Re: [zfs-discuss] Deduplication Memory Requirements

2011-05-05 Thread Garrett D'Amore
On Thu, 2011-05-05 at 09:02 -0400, Edward Ned Harvey wrote:
> > From: Garrett D'Amore [mailto:garr...@nexenta.com]
> > 
> > We have customers using dedup with lots of vm images... in one extreme
> > case they are getting dedup ratios of over 200:1!
> 
> I assume you're talking about a situation where there is an initial VM image, 
> and then to clone the machine, the customers copy the VM, correct?
> If that is correct, have you considered ZFS cloning instead?

No.  Obviously if you can clone, its better.  But sometimes you can't do
this even with v12n, and we have this situation at customer sites today.
(I have always said, zfs clone is far easier, far more proven, and far
more efficient, *if* you can control the "ancestral" relationship to
take advantage of the clone.)  For example, one are where cloning can't
help is with patches and updates.  In some instances these can get quite
large, and across 1000's of VMs the space required can be considerable.

> 
> When I said dedup wasn't good for VM's, what I'm talking about is:  If there 
> is data inside the VM which is cloned...  For example if somebody logs into 
> the guest OS and then does a "cp" operation...  Then dedup of the host is 
> unlikely to be able to recognize that data as cloned data inside the virtual 
> disk.

I disagree.  I believe that within the VMDKs data is aligned nicely,
since these are disk images.

At any rate, we are seeing real (and large) dedup ratios in the field
when used with v12n.  In fact, this is the killer app for dedup.
 
> 
> > Our customers have the ability to access our systems engineers to design the
> > solution for their needs.  If you are serious about doing this stuff right, 
> > work
> > with someone like Nexenta that can engineer a complete solution instead of
> > trying to figure out which of us on this forum are quacks and which are
> > cracks.  :)
> 
> Is this a zfs discussion list, or a nexenta sales & promotion list?

My point here was that there is a lot of half baked advice being
given... the idea that you should only use dedup if you have a bunch of
zeros on your disk images is absolutely and totally nuts for example.
It doesn't match real world experience, and it doesn't match the theory
either.

And sometimes real-world experience trumps the theory.  I've been shown
on numerous occasions that ideas that I thought were half-baked turned
out to be very effective in the field, and vice versa.  (I'm a
developer, not a systems engineer.  Fortunately I have a very close
working relationship with a couple of awesome systems engineers.)
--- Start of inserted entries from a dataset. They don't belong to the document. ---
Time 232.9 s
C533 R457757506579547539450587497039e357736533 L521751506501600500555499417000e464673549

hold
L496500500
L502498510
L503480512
Folks come here looking for advice.  I think the advice that if you're
contemplating these kinds of solutions, you should get someone with some
real world experience solving these kinds of problems every day, is very
sound advice.  Trying to pull out the truths from the myths I see stated
here nearly every day is going to be difficult for the average reader
here, I think.

- Garrett


___
zfs-discuss mailing list
zfs-discuss@opensolaris.org
http://mail.opensolaris.org/mailman/listinfo/zfs-discuss


Re: [zfs-discuss] Deduplication Memory Requirements

2011-05-05 Thread Constantin Gonzalez

Hi,

On 05/ 5/11 03:02 PM, Edward Ned Harvey wrote:

From: Garrett D'Amore [mailto:garr...@nexenta.com]

We have customers using dedup with lots of vm images... in one extreme
case they are getting dedup ratios of over 200:1!


I assume you're talking about a situation where there is an initial VM image, 
and then to clone the machine, the customers copy the VM, correct?
If that is correct, have you considered ZFS cloning instead?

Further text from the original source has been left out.